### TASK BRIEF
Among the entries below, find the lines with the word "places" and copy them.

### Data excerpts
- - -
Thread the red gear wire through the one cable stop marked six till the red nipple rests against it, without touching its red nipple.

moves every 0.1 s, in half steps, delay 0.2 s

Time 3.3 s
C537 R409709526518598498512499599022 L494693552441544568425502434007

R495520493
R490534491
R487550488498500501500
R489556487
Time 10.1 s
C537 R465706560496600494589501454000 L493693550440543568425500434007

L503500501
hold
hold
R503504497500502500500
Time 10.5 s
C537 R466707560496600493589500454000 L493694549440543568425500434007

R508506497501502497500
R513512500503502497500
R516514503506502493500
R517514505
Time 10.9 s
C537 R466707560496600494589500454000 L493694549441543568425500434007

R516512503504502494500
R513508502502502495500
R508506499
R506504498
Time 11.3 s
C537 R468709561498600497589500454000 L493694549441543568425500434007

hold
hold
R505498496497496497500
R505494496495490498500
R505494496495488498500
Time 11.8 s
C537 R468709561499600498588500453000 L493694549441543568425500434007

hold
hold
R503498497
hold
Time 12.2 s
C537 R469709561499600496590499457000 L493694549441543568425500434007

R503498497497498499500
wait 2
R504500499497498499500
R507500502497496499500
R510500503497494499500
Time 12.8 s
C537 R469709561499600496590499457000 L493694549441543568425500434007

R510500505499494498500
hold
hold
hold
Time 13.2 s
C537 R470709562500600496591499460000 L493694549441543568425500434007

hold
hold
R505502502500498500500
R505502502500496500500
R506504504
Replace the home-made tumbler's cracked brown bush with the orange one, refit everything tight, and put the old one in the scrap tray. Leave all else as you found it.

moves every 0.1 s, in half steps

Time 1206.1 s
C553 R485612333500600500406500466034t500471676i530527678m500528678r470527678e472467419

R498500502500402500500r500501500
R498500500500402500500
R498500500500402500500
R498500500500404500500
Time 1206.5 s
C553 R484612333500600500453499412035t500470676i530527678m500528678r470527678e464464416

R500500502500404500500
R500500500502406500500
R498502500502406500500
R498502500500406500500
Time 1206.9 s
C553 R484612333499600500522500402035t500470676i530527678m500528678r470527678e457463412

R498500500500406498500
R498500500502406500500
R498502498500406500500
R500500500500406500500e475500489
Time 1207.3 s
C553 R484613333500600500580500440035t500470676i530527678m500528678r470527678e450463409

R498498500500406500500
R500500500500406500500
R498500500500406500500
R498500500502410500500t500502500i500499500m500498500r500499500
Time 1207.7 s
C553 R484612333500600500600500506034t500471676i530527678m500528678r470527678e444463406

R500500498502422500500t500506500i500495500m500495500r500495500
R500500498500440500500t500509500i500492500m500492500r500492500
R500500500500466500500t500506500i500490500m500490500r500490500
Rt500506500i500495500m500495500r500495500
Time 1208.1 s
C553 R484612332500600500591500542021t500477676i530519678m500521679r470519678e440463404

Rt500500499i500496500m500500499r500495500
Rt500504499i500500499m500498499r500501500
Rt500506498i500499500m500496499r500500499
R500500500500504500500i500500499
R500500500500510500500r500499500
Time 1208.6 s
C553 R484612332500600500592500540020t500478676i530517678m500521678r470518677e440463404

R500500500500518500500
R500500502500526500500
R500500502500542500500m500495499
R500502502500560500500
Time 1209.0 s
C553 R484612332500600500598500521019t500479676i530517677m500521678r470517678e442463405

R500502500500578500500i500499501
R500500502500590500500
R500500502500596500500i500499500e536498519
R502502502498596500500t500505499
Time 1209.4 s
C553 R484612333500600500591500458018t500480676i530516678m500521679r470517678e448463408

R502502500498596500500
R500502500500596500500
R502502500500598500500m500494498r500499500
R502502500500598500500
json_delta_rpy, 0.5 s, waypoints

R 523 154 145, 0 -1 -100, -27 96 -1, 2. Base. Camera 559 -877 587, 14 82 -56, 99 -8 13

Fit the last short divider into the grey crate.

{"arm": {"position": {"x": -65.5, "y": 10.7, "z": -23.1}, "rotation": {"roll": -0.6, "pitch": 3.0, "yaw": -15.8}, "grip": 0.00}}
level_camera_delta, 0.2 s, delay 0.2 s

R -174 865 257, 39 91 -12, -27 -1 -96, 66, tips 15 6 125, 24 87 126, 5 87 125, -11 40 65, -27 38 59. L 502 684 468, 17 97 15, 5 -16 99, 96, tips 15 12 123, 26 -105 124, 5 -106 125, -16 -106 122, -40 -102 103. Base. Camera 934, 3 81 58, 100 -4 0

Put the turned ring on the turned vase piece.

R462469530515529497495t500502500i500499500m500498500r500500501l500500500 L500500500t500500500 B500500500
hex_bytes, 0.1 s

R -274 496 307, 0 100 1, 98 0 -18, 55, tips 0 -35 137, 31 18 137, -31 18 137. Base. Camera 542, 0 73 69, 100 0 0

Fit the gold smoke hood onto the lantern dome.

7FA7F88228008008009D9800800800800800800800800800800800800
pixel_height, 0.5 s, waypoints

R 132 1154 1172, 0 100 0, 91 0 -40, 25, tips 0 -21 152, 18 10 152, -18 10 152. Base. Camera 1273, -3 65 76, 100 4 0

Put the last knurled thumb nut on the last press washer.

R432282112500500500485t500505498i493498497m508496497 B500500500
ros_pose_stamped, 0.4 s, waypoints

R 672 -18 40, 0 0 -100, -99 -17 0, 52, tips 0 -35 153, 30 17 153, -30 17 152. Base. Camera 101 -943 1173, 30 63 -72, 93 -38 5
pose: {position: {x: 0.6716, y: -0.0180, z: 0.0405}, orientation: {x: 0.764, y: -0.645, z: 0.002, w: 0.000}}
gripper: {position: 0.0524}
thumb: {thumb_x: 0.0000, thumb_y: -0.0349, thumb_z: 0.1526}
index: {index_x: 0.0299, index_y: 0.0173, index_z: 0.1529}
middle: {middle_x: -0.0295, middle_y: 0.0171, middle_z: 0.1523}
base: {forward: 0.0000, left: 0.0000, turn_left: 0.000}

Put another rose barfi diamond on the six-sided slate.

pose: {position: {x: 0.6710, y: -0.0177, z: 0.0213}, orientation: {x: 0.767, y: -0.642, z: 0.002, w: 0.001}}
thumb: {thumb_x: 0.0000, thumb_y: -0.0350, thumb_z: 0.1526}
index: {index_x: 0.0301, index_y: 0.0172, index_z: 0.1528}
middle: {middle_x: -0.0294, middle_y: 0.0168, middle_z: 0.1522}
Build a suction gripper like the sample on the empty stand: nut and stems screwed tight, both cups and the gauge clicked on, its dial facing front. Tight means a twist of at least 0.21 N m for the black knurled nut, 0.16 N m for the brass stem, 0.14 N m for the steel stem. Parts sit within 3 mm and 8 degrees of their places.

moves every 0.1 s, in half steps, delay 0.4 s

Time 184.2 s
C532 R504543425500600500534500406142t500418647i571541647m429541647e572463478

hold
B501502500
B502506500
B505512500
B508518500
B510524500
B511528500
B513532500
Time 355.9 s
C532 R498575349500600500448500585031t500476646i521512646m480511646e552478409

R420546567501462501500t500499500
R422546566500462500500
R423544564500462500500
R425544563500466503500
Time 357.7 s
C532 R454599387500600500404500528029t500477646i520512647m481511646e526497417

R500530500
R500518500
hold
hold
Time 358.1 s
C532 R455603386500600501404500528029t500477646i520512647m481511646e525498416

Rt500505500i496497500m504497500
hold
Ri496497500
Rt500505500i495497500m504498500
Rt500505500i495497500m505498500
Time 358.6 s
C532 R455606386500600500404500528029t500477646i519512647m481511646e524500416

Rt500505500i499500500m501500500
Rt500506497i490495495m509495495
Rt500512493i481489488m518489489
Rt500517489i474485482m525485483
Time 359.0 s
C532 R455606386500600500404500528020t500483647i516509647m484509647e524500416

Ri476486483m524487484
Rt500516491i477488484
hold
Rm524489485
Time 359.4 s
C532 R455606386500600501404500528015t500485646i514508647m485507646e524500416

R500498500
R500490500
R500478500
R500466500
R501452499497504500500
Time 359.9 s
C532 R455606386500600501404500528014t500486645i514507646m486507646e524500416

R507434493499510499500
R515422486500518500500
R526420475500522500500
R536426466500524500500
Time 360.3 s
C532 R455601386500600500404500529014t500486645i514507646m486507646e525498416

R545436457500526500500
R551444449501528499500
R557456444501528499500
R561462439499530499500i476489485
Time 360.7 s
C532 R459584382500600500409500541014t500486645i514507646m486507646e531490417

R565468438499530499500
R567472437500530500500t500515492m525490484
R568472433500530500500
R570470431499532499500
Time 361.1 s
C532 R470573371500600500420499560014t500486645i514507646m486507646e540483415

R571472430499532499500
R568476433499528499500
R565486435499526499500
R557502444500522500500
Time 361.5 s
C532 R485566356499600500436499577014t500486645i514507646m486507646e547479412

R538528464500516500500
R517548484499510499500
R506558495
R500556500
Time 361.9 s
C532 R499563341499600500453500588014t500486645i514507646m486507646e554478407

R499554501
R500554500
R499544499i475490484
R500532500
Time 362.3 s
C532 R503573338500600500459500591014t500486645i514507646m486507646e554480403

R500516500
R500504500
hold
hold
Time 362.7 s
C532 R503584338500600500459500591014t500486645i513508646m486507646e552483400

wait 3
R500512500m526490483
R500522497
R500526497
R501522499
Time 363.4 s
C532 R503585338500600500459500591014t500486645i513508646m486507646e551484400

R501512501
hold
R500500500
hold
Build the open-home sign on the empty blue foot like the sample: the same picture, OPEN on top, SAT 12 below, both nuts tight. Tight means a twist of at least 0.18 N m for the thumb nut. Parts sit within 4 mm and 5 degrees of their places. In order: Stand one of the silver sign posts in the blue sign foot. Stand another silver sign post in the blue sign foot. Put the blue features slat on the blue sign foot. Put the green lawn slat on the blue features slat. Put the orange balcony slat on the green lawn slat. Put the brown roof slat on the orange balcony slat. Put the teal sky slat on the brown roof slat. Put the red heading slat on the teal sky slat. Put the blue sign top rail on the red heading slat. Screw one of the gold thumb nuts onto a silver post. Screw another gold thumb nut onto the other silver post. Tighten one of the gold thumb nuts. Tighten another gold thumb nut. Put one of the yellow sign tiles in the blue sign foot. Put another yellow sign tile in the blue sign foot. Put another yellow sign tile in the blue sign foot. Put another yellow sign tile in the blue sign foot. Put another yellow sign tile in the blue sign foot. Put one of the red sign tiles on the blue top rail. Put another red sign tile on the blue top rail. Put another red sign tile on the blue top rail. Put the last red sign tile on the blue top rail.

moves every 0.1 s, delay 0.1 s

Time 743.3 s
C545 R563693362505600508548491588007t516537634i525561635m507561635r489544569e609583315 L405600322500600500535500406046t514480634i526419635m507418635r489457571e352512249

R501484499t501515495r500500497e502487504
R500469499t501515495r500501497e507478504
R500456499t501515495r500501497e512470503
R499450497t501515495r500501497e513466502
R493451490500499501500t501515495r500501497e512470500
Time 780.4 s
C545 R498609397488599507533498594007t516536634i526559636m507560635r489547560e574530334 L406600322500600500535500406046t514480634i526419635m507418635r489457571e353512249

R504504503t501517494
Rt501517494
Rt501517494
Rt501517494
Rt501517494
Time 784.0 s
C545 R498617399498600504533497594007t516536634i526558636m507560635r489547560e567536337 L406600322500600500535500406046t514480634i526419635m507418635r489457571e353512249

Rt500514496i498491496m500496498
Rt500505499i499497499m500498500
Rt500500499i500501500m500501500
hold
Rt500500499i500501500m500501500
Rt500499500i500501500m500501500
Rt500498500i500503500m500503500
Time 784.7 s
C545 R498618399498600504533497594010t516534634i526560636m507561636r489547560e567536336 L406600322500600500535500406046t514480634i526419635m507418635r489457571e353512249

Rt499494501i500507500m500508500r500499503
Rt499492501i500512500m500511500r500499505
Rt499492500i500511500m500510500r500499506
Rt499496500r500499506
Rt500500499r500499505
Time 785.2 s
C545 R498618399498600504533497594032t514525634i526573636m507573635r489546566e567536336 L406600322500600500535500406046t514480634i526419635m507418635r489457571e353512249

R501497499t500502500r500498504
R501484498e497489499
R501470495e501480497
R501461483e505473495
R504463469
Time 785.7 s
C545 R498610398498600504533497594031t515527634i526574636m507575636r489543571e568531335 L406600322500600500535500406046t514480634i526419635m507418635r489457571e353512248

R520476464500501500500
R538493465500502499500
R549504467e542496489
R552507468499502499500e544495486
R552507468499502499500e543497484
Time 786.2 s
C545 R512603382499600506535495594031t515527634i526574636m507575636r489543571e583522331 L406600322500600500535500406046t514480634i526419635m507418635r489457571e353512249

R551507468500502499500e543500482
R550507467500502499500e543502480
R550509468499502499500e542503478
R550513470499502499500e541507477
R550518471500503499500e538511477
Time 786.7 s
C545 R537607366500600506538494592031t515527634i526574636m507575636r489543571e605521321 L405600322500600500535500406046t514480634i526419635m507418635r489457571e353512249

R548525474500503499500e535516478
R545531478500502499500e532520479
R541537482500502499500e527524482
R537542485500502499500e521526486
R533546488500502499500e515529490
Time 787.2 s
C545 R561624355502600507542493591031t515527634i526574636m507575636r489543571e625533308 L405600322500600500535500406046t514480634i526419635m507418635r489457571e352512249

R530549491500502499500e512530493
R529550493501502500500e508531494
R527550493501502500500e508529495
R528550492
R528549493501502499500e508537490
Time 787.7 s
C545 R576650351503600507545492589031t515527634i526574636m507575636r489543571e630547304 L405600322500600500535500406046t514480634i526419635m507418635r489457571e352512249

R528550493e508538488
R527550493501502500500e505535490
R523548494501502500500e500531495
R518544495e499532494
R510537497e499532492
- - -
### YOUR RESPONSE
Build a suction gripper like the sample on the empty stand: nut and stems screwed tight, both cups and the gauge clicked on, its dial facing front. Tight means a twist of at least 0.21 N m for the black knurled nut, 0.16 N m for the brass stem, 0.14 N m for the steel stem. Parts sit within 3 mm and 8 degrees of their places.
Build the open-home sign on the empty blue foot like the sample: the same picture, OPEN on top, SAT 12 below, both nuts tight. Tight means a twist of at least 0.18 N m for the thumb nut. Parts sit within 4 mm and 5 degrees of their places. In order: Stand one of the silver sign posts in the blue sign foot. Stand another silver sign post in the blue sign foot. Put the blue features slat on the blue sign foot. Put the green lawn slat on the blue features slat. Put the orange balcony slat on the green lawn slat. Put the brown roof slat on the orange balcony slat. Put the teal sky slat on the brown roof slat. Put the red heading slat on the teal sky slat. Put the blue sign top rail on the red heading slat. Screw one of the gold thumb nuts onto a silver post. Screw another gold thumb nut onto the other silver post. Tighten one of the gold thumb nuts. Tighten another gold thumb nut. Put one of the yellow sign tiles in the blue sign foot. Put another yellow sign tile in the blue sign foot. Put another yellow sign tile in the blue sign foot. Put another yellow sign tile in the blue sign foot. Put another yellow sign tile in the blue sign foot. Put one of the red sign tiles on the blue top rail. Put another red sign tile on the blue top rail. Put another red sign tile on the blue top rail. Put the last red sign tile on the blue top rail.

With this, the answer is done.